For starters, freshman guard D’Vauntes Smith-Rivera has made a statement faster than hardly anyone anticipated. Yes, the Oak Hill Academy product was highly touted and made quite the splash in Kenner League play this summer. But the rookie’s statistics Sunday were eye-popping, as Head Coach John Thompson III explained in his typical low-key manner.
“He was open, and he can shoot, and he can score and he’s a very good passer — it just so happened tonight that he was the recipient. We needed that. We were struggling a little bit, and he made shots,” Thompson III said.
Did he ever. The freshman went 6-for-7 from the floor, including 4-for-4 from beyond the arc. He also knocked down three of his four free throws, leading to a tally of 19 points.
One reason the freshmen guard stood out was the relative absence of junior Markel Starks in both the Jacksonville no-contest and in the early going against the Dukes.
Although he ignited as the game went on, Starks nevertheless finished a poor 3-for-11 overall. Georgetown’s starting point guard, who seemed early on to be more of a hardwood headache than a floor general, turned the ball over twice and only notched one assist. The only exception was a fast break in which Starks wisely dished the ball to Smith-Rivera for an easy lay-in. There again, however, the freshman got the credit.
Although he turned the ball over twice, that was not as bad as the total of sophomore center Mikael Hopkins, who recorded four turnovers playing in the post. That illuminated another trend, this one particularly disturbing: Georgetown’s question marks around the hoop.
Sophomore forward Otto Porter Jr. left the game early after a hit to the head, and it is a credit to his teammates — particularly sophomore Greg Whittington and junior Nate Lubick — that his absence didn’t sink the team.

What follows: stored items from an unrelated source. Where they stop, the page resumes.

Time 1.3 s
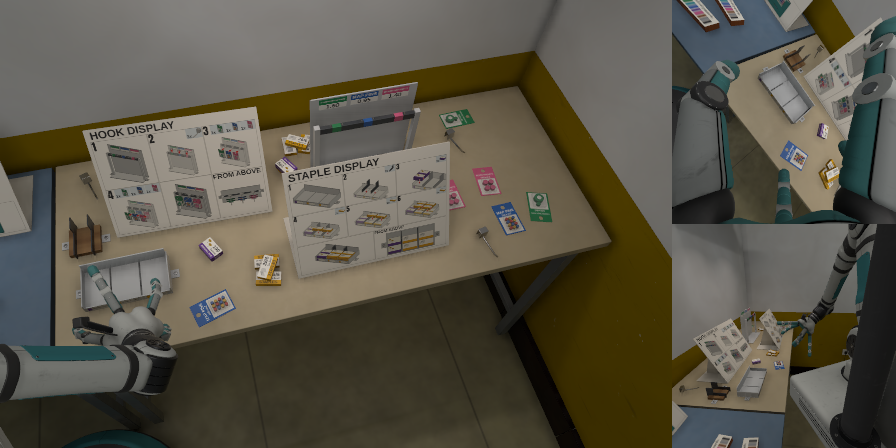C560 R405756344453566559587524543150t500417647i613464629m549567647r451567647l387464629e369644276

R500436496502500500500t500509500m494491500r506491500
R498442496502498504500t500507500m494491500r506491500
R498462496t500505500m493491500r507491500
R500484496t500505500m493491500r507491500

Whittington was particularly aggressive on the glass — the sophomore notched 15 boards in his 40 minutes, 12 of which came on the defensive end. That limited shot opportunities for the Dukes, although they still finished with eight more field goal attempts than the Hoyas.
Lubick has shown a new dimension in both games, but it would be much more helpful for the Hoyas if he could finish the attempts he has been making. His 3-for-8 tally looks worse when you consider that four misses came around the rim.
What was perhaps most surprising was the small number of players in Georgetown’s rotation. Of the 14-member roster, only six saw more than six minutes of playing time.
One surprise entrant to the court was junior center Moses Ayegba. After sitting out last season with a torn ACL, he was painfully slow — and it seems that he has a ways to go before he can make a significant contribution to the Hoyas.
While the game was too close for comfort, the pitifully small crowd of 8,213 — including one half-empty student section — was never in much doubt that Georgetown would notch the victory.
It took clutch free throws to seal the deal, however, which raises the Hoyas’ final, eminently correctable problem: missed free throws, of which there were nine.
For a basketball team at a Catholic school, blown chances at the charity stripe might be the eighth deadly sin. But even worse, perhaps, is how few people attended Sunday night’s game.
Part of being a fan is watching a squad develop, and the Blue and Gray will certainly be doing a lot of that as they sort out sloppy guard play and roles in the post.
Fans cannot control whether that improvement will come against Liberty tomorrow or if Porter Jr. will make it onto the floor after his apparent injury Sunday night. What they control is ensuring that there are more than 8,123 people in the Phone Booth to watch.